Fermentation and experimentation is currently being used for micro lots, but these producers are looking at ways to improve the entire coffee crop. New processing methods are always a risk – but if they work well on smaller lots, and represent a good return on the investment of time and resources, then producers can use them on a wider scale.
Arabica coffee dries on raised beds in a greenhouse in Cau Dat. Credit: Ben Miller
Working Together to Improve Consistency
Another long-time stumbling block to Vietnam’s progress is the relative lack of organization. With the traditional production of commercial-grade Robusta, consistency was not expected. But consistency is key when producing high-quality coffee, since one bad bean can reduce the quality of (and price paid for!) an otherwise excellent coffee.
More and more efforts are being made to make sure there is a uniformity and consistency to farmers’ techniques.

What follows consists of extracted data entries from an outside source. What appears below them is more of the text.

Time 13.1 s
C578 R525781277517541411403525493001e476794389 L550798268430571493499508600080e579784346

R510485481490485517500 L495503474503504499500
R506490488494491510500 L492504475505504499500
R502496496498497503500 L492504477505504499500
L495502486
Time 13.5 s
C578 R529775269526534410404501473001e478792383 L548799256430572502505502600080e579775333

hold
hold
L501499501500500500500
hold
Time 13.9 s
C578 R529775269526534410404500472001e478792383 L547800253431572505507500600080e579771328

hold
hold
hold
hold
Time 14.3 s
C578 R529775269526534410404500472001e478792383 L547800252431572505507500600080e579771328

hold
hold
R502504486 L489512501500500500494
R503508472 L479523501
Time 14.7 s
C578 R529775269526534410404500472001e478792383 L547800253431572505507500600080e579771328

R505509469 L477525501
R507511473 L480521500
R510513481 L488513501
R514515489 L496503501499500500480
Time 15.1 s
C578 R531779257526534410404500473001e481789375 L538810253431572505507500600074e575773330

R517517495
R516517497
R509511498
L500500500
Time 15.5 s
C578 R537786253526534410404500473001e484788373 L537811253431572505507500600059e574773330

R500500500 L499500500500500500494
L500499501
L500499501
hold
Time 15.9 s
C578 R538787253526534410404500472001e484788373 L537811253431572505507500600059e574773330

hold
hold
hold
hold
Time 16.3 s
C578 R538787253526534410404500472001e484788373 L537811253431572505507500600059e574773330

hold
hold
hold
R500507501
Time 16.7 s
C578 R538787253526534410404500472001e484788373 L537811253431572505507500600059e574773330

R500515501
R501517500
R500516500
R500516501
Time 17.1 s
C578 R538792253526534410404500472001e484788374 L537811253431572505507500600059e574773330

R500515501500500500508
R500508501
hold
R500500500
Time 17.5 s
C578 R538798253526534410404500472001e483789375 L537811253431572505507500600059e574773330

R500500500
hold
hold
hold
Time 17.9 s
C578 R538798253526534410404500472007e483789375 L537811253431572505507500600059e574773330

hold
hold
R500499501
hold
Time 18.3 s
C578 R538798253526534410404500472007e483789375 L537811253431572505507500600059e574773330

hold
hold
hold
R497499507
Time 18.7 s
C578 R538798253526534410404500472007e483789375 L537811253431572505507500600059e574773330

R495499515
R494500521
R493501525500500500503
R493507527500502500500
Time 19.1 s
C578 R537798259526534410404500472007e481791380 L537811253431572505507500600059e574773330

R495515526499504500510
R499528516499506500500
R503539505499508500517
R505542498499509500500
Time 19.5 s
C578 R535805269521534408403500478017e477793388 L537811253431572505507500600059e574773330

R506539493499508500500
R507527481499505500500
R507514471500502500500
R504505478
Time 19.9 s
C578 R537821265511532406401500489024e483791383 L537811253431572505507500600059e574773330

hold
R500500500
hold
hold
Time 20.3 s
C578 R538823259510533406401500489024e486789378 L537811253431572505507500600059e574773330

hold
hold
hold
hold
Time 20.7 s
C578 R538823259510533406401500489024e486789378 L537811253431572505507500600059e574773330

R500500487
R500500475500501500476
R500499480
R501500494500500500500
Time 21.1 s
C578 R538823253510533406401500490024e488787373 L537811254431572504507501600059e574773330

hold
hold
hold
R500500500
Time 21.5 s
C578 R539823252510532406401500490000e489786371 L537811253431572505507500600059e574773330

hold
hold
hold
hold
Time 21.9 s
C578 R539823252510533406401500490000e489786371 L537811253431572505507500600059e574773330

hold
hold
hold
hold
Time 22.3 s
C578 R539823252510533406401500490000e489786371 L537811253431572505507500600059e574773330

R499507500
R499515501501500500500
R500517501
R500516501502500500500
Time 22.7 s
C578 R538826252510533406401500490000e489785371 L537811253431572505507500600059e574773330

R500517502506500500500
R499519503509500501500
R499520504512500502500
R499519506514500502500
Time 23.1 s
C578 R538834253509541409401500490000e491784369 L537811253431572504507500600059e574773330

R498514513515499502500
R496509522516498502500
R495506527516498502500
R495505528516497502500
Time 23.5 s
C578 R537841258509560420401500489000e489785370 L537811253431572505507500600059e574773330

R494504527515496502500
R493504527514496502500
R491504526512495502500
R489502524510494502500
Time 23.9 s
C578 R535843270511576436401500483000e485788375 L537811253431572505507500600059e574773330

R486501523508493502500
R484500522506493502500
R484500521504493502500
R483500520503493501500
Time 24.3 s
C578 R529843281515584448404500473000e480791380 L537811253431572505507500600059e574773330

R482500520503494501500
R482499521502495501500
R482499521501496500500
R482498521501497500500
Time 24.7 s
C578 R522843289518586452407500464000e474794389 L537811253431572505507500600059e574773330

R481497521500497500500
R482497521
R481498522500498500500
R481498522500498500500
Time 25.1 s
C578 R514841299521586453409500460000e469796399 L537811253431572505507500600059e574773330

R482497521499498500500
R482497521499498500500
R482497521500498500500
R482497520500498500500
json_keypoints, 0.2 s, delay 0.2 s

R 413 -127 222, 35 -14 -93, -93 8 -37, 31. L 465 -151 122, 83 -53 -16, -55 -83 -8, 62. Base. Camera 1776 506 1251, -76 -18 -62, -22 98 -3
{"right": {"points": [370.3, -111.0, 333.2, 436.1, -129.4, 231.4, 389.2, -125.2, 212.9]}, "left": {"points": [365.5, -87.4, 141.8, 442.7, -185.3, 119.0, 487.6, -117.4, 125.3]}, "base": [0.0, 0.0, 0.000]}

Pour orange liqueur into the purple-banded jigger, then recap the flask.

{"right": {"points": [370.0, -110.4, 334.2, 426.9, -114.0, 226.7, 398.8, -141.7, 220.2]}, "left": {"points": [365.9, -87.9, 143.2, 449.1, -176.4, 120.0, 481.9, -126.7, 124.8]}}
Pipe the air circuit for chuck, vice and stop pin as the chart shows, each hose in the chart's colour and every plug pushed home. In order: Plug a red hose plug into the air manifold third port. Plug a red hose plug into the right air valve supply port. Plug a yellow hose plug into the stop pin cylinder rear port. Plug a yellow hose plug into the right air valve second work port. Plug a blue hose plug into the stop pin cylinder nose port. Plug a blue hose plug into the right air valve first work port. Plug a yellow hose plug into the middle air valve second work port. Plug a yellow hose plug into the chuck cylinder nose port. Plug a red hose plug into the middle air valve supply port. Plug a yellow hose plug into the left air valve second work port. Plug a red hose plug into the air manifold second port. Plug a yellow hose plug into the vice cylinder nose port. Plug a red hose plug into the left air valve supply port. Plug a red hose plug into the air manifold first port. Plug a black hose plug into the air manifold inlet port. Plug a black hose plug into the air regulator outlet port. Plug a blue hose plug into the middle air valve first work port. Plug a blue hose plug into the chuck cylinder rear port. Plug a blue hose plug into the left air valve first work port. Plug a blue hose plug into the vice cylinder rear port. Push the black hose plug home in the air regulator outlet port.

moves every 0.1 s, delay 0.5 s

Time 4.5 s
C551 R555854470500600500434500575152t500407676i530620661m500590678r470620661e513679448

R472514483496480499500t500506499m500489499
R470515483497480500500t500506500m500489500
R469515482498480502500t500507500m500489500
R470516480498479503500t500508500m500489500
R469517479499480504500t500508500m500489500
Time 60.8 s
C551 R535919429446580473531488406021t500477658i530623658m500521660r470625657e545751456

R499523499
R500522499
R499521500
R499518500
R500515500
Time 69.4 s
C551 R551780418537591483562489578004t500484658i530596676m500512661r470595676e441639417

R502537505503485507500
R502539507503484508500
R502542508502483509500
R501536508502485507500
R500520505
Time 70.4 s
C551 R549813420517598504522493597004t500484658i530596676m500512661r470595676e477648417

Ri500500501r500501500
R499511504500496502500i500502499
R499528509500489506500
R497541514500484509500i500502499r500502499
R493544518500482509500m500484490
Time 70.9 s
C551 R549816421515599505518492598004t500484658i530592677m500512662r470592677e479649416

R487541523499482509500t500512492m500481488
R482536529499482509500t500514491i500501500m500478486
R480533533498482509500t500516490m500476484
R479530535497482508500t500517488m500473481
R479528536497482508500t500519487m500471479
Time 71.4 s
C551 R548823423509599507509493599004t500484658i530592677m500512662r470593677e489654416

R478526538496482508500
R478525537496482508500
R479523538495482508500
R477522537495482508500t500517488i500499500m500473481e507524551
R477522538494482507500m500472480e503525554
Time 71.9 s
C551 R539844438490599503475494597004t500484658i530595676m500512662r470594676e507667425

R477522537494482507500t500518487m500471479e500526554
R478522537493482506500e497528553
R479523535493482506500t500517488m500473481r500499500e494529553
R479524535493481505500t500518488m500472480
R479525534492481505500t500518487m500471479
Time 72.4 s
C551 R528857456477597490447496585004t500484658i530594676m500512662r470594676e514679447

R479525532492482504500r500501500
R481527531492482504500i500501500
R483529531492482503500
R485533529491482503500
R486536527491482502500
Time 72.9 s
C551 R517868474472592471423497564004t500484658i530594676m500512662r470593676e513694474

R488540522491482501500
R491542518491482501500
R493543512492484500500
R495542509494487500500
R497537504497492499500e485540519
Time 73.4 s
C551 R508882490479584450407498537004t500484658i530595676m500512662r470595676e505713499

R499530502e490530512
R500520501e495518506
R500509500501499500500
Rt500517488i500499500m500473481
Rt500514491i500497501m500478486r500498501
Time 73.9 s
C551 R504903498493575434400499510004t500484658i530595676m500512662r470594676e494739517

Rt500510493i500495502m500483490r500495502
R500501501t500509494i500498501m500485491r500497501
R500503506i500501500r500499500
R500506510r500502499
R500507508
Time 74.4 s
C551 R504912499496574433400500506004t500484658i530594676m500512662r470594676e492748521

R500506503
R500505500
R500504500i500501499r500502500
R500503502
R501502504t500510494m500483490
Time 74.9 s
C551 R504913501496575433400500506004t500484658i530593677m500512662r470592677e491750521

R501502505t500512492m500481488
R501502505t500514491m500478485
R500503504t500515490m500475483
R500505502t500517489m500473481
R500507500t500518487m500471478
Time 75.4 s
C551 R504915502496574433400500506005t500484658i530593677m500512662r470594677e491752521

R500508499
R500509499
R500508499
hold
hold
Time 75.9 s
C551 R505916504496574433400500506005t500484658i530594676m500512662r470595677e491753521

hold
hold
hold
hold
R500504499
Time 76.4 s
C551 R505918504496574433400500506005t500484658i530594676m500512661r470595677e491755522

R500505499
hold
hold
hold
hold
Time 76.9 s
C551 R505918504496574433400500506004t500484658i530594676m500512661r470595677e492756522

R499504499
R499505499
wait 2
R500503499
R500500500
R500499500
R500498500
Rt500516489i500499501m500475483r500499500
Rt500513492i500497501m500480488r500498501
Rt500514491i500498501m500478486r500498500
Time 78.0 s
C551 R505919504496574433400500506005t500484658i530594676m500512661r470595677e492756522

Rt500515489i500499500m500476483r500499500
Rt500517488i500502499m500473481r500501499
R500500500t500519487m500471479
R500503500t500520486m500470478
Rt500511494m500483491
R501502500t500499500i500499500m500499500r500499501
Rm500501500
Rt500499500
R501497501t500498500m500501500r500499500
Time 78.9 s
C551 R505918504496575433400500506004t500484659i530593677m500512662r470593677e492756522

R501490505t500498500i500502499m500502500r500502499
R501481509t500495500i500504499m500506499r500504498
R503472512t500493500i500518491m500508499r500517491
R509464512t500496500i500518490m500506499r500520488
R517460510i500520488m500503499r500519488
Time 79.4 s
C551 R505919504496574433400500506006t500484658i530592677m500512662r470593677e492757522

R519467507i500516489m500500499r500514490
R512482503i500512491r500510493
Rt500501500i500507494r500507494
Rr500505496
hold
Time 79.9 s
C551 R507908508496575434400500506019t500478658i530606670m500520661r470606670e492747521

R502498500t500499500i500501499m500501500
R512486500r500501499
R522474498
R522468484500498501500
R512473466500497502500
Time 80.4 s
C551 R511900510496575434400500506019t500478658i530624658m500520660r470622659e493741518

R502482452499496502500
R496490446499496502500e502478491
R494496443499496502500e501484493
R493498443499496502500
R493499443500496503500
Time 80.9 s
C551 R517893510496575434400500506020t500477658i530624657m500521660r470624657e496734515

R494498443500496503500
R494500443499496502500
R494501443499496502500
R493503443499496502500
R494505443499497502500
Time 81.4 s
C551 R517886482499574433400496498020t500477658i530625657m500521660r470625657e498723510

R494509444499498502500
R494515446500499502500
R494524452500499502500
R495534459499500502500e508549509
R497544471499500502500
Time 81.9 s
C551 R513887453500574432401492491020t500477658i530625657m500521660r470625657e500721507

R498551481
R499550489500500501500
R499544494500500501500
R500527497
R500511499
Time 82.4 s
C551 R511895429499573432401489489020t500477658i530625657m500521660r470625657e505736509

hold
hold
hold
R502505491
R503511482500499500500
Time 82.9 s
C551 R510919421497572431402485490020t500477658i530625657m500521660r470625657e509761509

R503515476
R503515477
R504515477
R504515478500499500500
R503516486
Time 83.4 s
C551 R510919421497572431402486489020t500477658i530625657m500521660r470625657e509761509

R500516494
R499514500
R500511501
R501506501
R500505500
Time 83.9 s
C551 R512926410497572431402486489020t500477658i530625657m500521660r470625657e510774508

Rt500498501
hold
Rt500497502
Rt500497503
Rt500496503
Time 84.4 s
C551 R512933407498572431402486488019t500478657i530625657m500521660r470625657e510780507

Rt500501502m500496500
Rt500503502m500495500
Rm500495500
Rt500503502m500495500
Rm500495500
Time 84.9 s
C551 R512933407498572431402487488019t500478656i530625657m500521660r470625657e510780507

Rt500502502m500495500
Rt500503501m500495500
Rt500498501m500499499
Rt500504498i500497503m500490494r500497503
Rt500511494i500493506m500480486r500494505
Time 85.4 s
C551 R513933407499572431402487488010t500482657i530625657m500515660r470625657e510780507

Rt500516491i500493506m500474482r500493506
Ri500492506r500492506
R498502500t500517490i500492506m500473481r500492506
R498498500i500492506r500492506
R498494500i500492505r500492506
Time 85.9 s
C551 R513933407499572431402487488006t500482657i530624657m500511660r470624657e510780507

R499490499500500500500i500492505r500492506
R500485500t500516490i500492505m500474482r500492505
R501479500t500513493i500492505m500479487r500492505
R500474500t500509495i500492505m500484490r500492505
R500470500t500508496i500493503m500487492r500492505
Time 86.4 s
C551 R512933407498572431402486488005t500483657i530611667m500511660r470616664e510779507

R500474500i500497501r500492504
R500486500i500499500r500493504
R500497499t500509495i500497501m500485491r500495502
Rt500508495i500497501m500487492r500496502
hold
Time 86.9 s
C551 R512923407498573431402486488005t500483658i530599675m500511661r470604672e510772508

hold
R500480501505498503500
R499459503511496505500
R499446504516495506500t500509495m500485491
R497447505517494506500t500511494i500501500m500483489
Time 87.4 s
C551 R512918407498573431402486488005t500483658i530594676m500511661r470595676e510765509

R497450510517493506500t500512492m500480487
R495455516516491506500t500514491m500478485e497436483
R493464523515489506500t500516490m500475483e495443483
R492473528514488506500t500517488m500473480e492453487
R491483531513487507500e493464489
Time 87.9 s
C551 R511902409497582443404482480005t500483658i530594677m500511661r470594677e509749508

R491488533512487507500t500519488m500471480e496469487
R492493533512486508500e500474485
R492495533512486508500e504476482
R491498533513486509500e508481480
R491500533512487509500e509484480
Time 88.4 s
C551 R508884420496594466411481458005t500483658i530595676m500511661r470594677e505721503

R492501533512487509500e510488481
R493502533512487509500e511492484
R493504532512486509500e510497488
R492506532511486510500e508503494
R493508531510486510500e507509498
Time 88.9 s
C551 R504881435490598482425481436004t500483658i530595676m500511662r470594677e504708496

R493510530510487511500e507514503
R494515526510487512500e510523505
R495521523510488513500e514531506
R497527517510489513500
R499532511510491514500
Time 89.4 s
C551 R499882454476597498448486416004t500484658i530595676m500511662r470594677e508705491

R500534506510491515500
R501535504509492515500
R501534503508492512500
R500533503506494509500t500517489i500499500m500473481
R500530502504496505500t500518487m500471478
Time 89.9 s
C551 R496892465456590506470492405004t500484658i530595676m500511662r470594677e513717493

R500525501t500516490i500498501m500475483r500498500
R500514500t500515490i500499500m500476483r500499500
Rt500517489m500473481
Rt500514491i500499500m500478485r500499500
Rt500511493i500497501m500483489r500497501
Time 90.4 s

One group working towards this is K’ho Coffee.
Located in the Lambiang area just outside of Da Lat, this cooperative covers the K’Ho minority village. It was founded by fourth-generation coffee producer Rolan Co Lieng and Josh Guikema.
Josh tells me, “Our community is self-organizing, as we are a close family of coffee farmers and neighbors living and working together on a daily basis.”
This close-knit environment allows Josh and Rolan to oversee all aspects of production, from growing to processing to roasting, which in turn leads to a focus on the “highest quality… as a means to increase value and revenue for farmers.”
They can help ensure best practices are followed, from picking ripe coffee to careful processing. What’s more, they can help ensure that all of the cooperative’s coffee is produced to the same quality – making sure that the time and resources invested really do pay off.
Skilled workers hand-pick ripe cherries in Lam Dong. Credit: Ben Miller
Vietnam’s coffee industry is unlikely to be dominated by Arabica: Robusta is too big a part of the country’s agricultural economy to be replaced. That doesn’t eliminate Vietnam’s ability to also develop a high-quality Arabica market, though.
And that is exactly what passionate Vietnamese producers are working towards. They are driving improvements in production methods, processing, and varieties. And they are ushering in a new attitude towards coffee in Vietnam.